Detection of portal venous gas in infants raises the red flag due to its strong association with necrotizing entertocolits but benign causes such as acute gastric dilatation, mechanical obstruction, endoscopic procedures, paralytic ileus , blunt trauma and barotrauma should be considered in appropriate clinical settings [3-7]. Infantile Hypertrophic pyloric stenosis (HPS) is the most common cause of non-bilious vomiting in infants and commonest surgical procedure performed on infants . The typical infant presents with nonbilious projectile vomiting and dehydration (with hypochloremic hypokalemic metabolic alkalosis). However, not all children with HPS have electrolyte imbalance. Tutayetal  has shown that only 57% of children with pyloric stenosis have a low K. Barium and ultrasound are the radiological modalities used for diagnosis of HPS with accuracy of ultrasound approaching 100 % . HPS is one the rare causes of portal venous gas. A retrospective study was carried by Hussain et al.  using Medline publications, covering a period from 1975-2008. These articles reported two hundred and seventy five patients with gas in the portal venous system, out of which 9% cases were secondary to outlet obstruction and luminal dilatation. Ultrasound can clearly delineate gas in the portal venous system from pnemobilia by detection of echogenic foci in the periphery of the liver, extending within 2cm of the hepatic capsule, owing whereas gas in the biliary tract appear more central in the liver . Different mechanisms have been proposed for the development of portal venous gas which include disruption of bowel mucosa in cases of ischemia and necrosis, gas forming bacteria in intraabdominal sepsis. In cases of pyloric stenosis and mechanical obstruction the intra luminal dilatation and pressure result in escape of gas within the venolymphatic channels . HPVG secondary to pyloric stenosis is a transient process and generally resolves within days after decompression of stomach by nasogastric tube or following surgery . Knowledge of this rare finding secondary to HPS is essential for the radiologists, clinicians and surgeons so that unnecessary panic is avoided and normal course of treatment of the disease is followed.
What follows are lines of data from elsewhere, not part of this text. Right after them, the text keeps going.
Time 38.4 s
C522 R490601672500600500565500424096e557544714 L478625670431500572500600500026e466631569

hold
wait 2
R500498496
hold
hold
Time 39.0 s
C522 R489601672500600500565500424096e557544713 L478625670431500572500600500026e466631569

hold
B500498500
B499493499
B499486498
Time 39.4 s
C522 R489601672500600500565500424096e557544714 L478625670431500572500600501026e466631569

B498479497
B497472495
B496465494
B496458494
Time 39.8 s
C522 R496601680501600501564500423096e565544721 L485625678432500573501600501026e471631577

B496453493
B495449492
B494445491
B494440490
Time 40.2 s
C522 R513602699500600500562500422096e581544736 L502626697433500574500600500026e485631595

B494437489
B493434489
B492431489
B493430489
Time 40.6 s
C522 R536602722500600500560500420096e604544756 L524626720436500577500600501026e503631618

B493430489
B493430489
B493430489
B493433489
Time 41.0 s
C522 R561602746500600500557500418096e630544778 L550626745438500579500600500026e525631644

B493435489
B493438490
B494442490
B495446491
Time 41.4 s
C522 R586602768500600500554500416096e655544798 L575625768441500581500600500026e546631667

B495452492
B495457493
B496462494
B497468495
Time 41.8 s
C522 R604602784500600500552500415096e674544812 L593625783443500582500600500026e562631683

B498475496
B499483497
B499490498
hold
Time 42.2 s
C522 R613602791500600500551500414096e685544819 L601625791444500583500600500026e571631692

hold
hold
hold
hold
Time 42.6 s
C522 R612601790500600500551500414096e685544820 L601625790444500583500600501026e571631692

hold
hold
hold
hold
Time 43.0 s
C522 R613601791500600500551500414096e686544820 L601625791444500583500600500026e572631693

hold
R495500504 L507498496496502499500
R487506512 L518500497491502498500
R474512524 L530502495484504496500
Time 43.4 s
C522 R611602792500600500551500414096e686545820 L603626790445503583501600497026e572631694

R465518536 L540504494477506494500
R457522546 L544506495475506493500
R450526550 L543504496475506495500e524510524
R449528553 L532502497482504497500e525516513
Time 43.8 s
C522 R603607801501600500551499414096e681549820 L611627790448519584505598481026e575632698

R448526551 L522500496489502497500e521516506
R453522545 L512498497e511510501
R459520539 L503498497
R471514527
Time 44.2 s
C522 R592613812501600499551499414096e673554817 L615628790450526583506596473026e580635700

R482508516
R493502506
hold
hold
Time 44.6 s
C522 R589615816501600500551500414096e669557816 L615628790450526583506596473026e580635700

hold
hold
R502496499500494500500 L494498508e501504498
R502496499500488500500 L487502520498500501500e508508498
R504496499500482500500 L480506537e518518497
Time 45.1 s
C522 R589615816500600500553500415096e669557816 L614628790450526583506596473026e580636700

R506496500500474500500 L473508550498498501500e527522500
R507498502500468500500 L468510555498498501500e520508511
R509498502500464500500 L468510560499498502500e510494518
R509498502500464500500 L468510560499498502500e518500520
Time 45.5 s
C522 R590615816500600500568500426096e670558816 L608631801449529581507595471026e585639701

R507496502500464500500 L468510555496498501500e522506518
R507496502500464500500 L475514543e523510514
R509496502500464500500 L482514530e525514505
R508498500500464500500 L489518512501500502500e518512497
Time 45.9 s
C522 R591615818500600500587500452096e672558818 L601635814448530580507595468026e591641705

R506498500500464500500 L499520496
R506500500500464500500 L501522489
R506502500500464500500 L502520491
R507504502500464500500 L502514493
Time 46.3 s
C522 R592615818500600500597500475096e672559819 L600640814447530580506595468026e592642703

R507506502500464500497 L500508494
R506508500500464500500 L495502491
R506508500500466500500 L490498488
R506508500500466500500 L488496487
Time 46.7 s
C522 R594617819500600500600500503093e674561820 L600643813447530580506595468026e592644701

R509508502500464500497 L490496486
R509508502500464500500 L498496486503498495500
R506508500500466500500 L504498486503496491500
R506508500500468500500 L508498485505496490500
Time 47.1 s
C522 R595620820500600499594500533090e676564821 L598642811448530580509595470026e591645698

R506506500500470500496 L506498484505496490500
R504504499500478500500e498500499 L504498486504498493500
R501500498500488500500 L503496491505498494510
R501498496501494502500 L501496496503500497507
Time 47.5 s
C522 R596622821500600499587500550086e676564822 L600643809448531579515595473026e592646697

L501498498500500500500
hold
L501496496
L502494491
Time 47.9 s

Although infantile hypertrophic pyloric stenosis is a relatively common entity but hepato portal venous gas is a rare complication of this disease and no case has been reported in local journals so far. Considering the graveness of the hepatoportal venous gas especially in neonates which raises the suspicion of NEC or bowel ischemia, our case report clearly demonstrates that presence of portal venous gas even in infants can be due to benign etiologies. Careful clinicolab and imaging correlation is required to accurately diagnose and treat the underlying pathology.